I’m still worried about my left knee, because it still hurts from the stress of extra pressure exerted on it while my right knee was sleeved. The left one is the knee whose replacement’s button popped off. But my doctor said we should wait until the end of the summer before considering surgery to see if my knee gets better. We’re going to wait until after September 27, because that’s the day my husband, Tom, and I are going on the annual NAMI Walk (National Alliance on Mental Illness). Tom will be pushing me in my wheelchair because I can’t walk very far, but the Walk is so important to me that I don’t want to take any chances on not being able to go. I fundraise for the walk every year.

My doctor said we could wait to do surgery because, “Why ruin your summer?” But fall is actually my favorite season. I don’t want to ruin my fall! But, if I do need surgery, at least I’ll get September and most likely October before surgery. And that’s if I even need surgery. It is up to me. If my left knee stays at the pain level it’s at now, I’ll opt out of surgery. It’s all down to my mental health. I personally feel that, mentally, I can handle some minor pain better than I can handle surgery. I waited two years to get my knee replacement surgery. I want to wait to get surgery on my left knee, especially because the pain I’m experiencing now is nothing compared to the pain that led to my knee replacement surgery.

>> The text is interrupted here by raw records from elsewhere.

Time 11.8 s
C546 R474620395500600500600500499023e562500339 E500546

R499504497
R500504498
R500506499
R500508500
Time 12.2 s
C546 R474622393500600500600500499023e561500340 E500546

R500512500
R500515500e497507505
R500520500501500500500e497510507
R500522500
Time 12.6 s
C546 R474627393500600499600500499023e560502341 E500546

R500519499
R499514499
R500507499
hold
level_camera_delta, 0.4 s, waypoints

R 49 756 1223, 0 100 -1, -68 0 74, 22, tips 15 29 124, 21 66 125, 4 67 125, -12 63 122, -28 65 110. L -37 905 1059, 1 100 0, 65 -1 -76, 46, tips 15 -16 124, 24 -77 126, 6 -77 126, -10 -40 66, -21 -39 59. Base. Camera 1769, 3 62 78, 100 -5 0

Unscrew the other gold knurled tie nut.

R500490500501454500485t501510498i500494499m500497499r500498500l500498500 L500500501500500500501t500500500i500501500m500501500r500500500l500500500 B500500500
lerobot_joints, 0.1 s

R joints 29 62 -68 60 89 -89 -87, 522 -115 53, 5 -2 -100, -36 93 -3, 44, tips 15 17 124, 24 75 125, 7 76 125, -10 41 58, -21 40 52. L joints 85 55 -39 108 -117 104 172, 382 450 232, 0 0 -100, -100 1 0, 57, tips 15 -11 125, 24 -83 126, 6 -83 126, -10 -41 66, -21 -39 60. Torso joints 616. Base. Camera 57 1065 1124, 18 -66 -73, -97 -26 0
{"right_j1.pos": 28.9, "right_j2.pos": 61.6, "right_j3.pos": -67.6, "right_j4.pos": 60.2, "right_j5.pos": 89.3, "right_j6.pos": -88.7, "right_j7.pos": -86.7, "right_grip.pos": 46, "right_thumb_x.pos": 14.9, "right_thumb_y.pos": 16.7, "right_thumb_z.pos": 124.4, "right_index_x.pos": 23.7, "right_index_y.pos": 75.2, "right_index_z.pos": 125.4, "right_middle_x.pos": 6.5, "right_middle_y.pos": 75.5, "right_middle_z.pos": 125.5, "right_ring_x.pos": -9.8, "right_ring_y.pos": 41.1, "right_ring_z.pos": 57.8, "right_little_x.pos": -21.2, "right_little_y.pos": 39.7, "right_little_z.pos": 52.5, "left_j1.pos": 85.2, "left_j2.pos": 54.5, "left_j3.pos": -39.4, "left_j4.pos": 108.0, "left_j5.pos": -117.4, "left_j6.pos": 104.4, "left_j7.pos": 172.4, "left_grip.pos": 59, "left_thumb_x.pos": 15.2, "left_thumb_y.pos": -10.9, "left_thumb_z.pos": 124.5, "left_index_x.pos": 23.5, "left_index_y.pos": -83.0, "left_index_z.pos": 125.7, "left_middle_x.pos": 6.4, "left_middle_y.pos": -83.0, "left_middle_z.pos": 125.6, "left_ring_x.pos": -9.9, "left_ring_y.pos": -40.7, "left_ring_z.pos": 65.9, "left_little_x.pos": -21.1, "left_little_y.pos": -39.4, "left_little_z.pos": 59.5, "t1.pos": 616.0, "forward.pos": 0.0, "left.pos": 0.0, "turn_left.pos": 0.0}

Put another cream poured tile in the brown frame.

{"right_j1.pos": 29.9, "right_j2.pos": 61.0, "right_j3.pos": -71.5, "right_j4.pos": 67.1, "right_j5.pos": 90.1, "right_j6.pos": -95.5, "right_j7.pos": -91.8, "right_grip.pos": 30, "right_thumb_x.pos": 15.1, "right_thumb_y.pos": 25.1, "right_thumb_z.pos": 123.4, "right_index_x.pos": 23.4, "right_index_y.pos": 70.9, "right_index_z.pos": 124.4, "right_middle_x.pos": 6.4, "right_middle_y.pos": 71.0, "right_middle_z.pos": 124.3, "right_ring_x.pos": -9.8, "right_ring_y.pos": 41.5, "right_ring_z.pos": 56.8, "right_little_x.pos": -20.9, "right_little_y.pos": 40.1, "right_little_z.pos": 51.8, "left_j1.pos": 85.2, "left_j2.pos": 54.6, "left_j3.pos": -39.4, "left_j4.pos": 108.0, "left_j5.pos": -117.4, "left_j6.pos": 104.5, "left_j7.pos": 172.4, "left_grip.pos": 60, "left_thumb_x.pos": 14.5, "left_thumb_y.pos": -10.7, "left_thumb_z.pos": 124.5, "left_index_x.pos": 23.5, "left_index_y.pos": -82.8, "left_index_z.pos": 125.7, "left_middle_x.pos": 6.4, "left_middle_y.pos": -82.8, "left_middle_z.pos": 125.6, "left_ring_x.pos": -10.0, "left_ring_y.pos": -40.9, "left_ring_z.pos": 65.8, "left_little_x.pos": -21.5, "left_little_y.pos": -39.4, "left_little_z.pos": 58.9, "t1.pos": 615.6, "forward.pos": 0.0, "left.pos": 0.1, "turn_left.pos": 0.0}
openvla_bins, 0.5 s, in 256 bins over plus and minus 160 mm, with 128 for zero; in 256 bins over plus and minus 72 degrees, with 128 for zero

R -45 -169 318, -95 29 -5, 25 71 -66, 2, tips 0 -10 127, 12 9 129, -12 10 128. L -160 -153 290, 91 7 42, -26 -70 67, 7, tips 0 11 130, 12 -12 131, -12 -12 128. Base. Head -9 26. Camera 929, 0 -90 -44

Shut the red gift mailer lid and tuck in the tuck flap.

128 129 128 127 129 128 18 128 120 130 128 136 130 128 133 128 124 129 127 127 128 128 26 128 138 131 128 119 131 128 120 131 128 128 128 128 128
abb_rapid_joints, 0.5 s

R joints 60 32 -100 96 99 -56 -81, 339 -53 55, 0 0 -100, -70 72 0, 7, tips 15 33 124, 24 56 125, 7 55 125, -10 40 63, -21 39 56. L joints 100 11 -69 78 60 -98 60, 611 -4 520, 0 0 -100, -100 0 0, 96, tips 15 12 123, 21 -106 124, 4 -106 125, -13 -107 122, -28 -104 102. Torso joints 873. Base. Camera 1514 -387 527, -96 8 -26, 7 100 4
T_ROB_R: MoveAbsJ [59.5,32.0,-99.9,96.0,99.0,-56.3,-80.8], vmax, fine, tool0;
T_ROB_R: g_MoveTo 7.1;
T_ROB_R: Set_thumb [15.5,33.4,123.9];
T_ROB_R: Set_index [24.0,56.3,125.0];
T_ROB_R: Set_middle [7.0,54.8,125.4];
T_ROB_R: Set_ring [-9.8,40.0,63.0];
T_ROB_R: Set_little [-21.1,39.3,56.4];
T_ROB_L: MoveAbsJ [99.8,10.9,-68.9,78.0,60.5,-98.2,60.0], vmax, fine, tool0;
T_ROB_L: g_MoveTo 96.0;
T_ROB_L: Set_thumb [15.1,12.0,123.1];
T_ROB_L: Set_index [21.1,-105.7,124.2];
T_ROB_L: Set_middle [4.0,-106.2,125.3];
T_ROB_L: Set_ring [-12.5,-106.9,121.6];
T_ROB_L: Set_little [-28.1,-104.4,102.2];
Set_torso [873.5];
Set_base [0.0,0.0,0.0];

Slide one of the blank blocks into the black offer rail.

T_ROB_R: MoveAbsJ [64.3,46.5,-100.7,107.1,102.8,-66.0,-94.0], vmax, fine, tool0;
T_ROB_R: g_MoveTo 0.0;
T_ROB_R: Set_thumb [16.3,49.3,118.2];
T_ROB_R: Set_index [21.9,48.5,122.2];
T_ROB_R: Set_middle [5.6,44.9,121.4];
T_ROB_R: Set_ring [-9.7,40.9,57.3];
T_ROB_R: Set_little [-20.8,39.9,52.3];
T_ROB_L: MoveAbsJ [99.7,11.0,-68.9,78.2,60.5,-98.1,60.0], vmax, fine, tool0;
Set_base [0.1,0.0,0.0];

Besides, Tom and I are going to the Renaissance Faire this summer, which I’m looking forward to. I’m going to bring my walker. Tom says I have to get jewelry at the Faire this year, because he knows me, and he knows that‘s part of the fun.  Well, what wife would pass up that offer? I’ve even been searching online for jewelry vendors that sell at the Renaissance Faire. And I won’t have a sleeve to bother about. I was so happy to have that sleeve off my leg, I got hypomanic. So, not full-on mania, but I was doing things like obsessing over jewelry at the Renaissance Faire, and Tom noticed. I thought I was just in a good mood… but that’s the trick hypomania plays on you. I was even the one who asked Tom if he thought I was manic. He said, “Maybe a little…” And then he went on to describe my fixating on the jewelry at the Faire. I told him I was starting to think I might be getting hypomanic because of several things. 

Usually, I don’t get the “happy” kind of mania. I fixate and get agitated. I’m glad Tom was there to help me check in on myself. I do tend to get hypomanic in the summer. So maybe it’s good that, if I need surgery, it will be during a season when I’m typically more stable.